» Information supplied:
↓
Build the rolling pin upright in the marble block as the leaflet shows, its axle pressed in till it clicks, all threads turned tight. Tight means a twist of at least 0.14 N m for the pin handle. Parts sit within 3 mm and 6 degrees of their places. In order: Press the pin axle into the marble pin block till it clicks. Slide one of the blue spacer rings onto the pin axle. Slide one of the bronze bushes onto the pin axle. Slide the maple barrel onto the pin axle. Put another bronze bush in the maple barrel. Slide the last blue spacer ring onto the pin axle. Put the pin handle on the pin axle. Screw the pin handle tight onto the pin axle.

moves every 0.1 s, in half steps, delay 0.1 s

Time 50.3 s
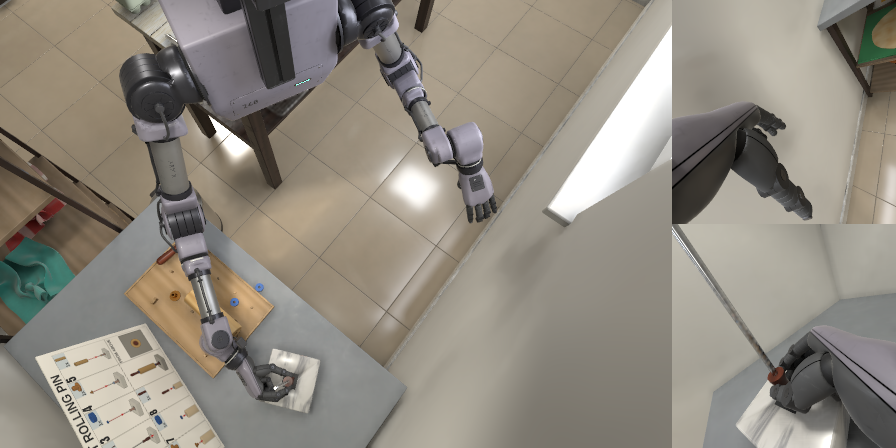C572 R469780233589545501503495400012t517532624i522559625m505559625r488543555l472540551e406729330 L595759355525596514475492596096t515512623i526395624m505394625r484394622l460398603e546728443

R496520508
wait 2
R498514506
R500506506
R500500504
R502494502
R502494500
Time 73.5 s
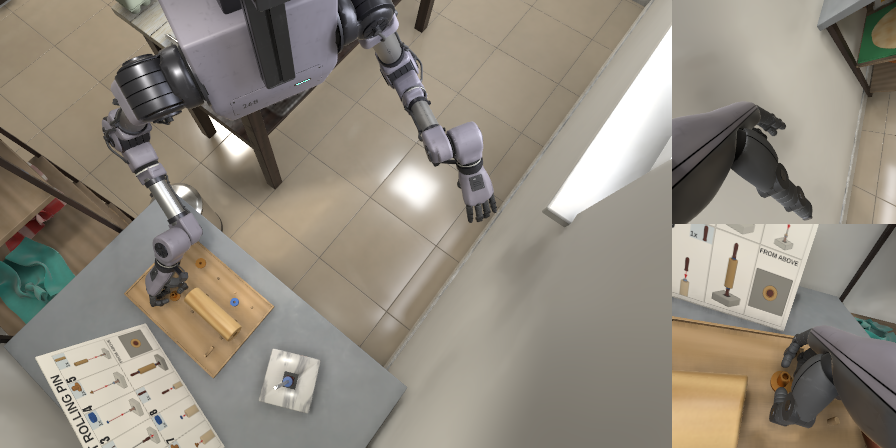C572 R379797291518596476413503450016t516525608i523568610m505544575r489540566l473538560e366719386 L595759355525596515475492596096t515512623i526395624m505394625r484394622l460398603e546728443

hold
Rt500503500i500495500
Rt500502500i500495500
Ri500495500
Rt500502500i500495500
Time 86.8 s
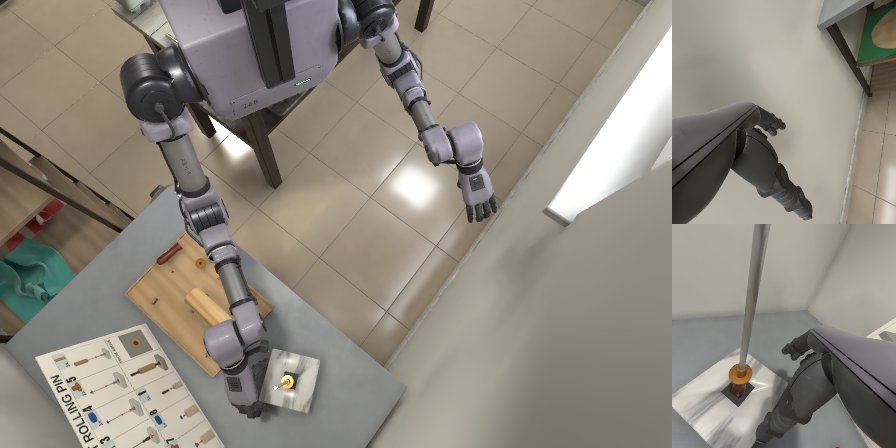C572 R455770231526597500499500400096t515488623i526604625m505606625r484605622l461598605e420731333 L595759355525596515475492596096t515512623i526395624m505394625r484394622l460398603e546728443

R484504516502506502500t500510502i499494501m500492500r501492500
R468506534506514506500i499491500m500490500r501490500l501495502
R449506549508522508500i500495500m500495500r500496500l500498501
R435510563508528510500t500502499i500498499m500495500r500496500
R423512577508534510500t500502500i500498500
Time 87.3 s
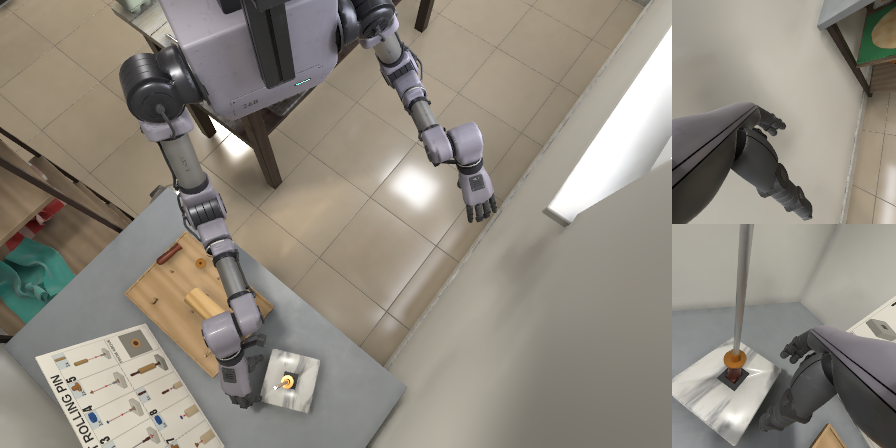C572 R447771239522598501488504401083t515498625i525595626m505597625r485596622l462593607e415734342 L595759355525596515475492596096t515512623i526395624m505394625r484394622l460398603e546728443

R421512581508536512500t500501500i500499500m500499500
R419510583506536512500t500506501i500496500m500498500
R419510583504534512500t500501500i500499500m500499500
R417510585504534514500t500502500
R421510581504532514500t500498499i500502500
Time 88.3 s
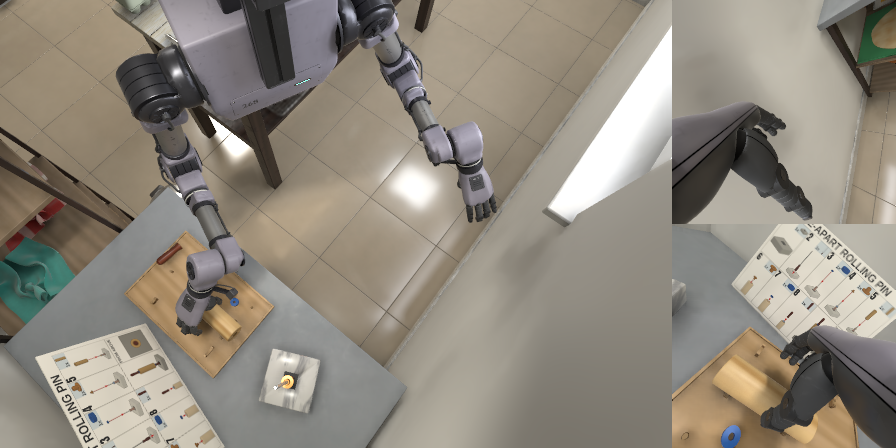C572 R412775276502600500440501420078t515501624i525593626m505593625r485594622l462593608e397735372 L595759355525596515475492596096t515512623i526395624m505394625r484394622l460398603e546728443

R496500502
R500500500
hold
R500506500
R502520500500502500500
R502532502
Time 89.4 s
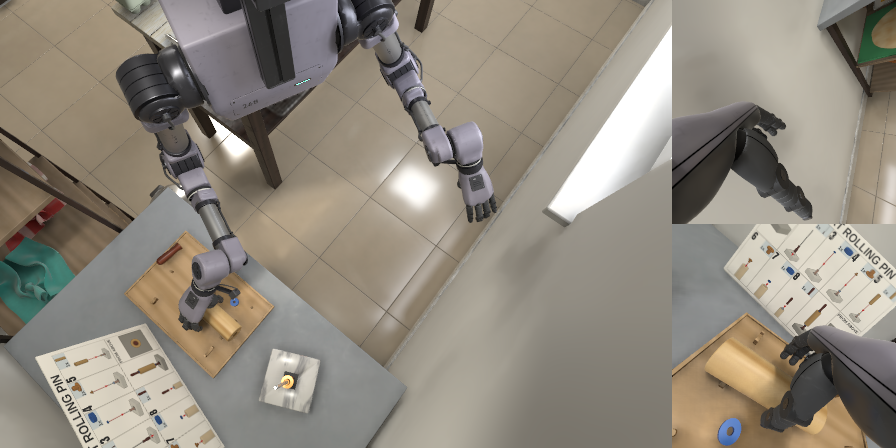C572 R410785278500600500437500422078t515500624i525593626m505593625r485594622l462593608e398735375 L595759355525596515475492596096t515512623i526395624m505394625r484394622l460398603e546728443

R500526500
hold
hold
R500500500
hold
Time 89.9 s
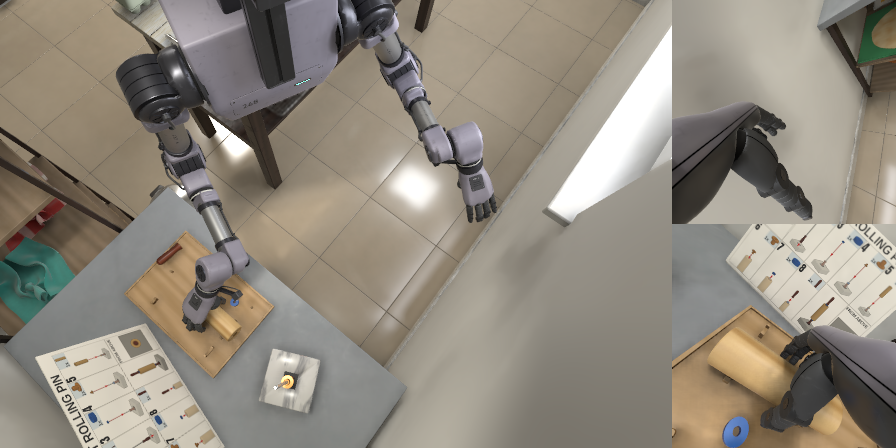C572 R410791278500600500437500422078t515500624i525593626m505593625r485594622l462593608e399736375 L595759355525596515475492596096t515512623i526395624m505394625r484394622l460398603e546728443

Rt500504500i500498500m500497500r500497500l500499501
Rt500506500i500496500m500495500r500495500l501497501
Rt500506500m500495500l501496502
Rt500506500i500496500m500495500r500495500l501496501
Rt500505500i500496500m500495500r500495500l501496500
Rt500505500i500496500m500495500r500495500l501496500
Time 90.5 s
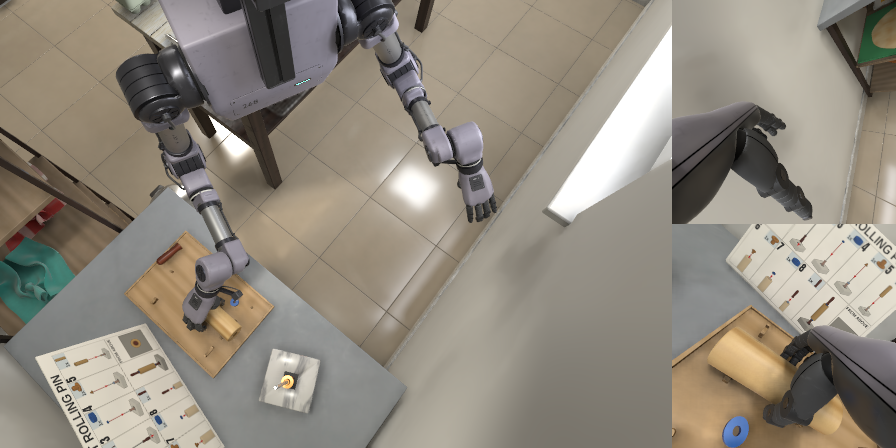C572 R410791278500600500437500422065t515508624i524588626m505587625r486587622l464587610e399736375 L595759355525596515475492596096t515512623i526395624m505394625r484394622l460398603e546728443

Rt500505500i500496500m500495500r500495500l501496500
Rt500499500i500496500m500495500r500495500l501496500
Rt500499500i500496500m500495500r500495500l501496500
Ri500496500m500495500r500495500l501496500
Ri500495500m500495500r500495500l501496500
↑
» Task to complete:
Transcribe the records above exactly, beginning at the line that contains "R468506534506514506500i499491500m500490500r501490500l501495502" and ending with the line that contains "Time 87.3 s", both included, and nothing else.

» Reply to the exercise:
R468506534506514506500i499491500m500490500r501490500l501495502
R449506549508522508500i500495500m500495500r500496500l500498501
R435510563508528510500t500502499i500498499m500495500r500496500
R423512577508534510500t500502500i500498500
Time 87.3 s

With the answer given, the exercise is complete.